Eat This, Not That: Thanksgiving Edition!

Thanksgiving is right around the corner. It’s a holiday where you spend time with family, catch up on events, and gather around the table to share memories, but let’s be honest – it’s all about the food!

While you’re enjoying your holiday feast, don’t forget about your pets. Obviously, they can’t (and shouldn’t) have everything on your table, but you can make some simple substitutions to your meal staples that allow your pets to take part in the family meal without also having to take a trip to the vet. Keep your pet’s stomach safe with this handy list of foods that are safe, and some that are not.

As with all extra food and treats, please feed these items to your pet in moderation. These foods should not replace their normal meal. As always, check with your veterinarian if you have questions or concerns before adding anything to your pet’s diet.

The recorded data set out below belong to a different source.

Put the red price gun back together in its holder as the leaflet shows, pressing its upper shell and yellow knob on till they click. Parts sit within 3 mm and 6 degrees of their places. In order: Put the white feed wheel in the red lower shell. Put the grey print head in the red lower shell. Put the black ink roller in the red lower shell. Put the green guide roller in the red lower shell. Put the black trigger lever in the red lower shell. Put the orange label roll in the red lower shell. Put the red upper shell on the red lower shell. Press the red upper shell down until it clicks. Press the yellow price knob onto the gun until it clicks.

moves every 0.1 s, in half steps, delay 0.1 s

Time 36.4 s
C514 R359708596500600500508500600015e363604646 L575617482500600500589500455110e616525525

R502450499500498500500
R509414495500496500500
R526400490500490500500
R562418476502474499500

Yes to Pumpkin, NO to Pumpkin Pie

Pumpkin actually has a lot of benefits for your dog, but the trick is to figure out which type of pumpkin is safe. Canned pumpkin, in pureed form, provides a lot of health advantages for your dog when served in appropriate quantities such as aiding digestion, preventing diarrhea, and even preventing hairballs. Raw pumpkin, pumpkin pie filling, and sugary versions of pumpkin desserts are NOT healthy for your pet to eat. Pumpkin pies and other desserts contain sugars and spices that are dangerous for your pet to consume. Stick to the can!

Yes to Green Beans, NO to Green Bean Casserole

Fresh green beans are a good source of vitamin K, vitamin C, and are a low-calorie addition to your dog’s diet. Make sure to only serve your dog fresh green beans with no added salt and stay away from the green bean casserole. The extra ingredients in the casserole will not agree with your pet’s stomach.

Yes to Turkey, NO to Turkey Skin

Most people assume all meat is fine for dogs to eat, and that’s partially true, but you have to be careful with turkey, and turkey skin in particular. The skin in turkey is fatty and can cause health problems for your pet down the road. But a small amount of skinless turkey is fine for your pet to snack on, as long as you stick with white meat (it tends to be less fatty) and keep bones away from hungry pets. Bones can splinter and cause problems for your furry friend.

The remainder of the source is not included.